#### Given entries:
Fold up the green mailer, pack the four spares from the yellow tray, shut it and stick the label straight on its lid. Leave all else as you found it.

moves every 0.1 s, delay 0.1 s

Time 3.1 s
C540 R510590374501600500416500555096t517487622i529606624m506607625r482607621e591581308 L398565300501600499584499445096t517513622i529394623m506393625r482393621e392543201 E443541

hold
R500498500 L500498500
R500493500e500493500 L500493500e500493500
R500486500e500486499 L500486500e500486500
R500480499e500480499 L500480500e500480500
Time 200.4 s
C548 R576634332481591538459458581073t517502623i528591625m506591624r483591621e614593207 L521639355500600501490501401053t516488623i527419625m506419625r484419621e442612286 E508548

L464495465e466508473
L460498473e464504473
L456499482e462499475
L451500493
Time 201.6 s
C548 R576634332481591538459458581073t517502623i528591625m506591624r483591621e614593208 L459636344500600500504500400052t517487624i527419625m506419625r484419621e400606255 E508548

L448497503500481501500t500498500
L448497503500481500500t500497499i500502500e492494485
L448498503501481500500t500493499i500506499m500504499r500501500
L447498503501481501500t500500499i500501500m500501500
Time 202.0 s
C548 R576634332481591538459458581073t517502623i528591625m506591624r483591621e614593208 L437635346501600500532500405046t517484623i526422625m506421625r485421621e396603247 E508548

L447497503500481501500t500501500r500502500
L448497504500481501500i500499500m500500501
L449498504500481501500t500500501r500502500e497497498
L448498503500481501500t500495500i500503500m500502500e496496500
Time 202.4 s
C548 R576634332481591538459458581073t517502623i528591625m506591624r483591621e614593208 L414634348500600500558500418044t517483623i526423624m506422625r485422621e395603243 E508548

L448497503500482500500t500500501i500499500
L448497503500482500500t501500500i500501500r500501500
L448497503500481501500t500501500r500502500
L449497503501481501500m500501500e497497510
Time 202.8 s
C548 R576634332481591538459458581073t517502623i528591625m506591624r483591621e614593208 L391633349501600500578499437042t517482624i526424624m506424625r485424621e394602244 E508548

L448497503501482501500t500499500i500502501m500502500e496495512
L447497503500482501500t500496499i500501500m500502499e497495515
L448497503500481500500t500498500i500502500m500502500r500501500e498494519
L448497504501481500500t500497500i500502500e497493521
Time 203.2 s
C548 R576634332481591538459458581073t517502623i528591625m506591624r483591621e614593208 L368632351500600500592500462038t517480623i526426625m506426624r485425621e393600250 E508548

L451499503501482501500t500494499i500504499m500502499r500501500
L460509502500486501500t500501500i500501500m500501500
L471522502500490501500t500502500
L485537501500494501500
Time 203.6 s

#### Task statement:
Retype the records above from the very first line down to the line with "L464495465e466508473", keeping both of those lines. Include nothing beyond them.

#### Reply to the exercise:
Fold up the green mailer, pack the four spares from the yellow tray, shut it and stick the label straight on its lid. Leave all else as you found it.

moves every 0.1 s, delay 0.1 s

Time 3.1 s
C540 R510590374501600500416500555096t517487622i529606624m506607625r482607621e591581308 L398565300501600499584499445096t517513622i529394623m506393625r482393621e392543201 E443541

hold
R500498500 L500498500
R500493500e500493500 L500493500e500493500
R500486500e500486499 L500486500e500486500
R500480499e500480499 L500480500e500480500
Time 200.4 s
C548 R576634332481591538459458581073t517502623i528591625m506591624r483591621e614593207 L521639355500600501490501401053t516488623i527419625m506419625r484419621e442612286 E508548

L464495465e466508473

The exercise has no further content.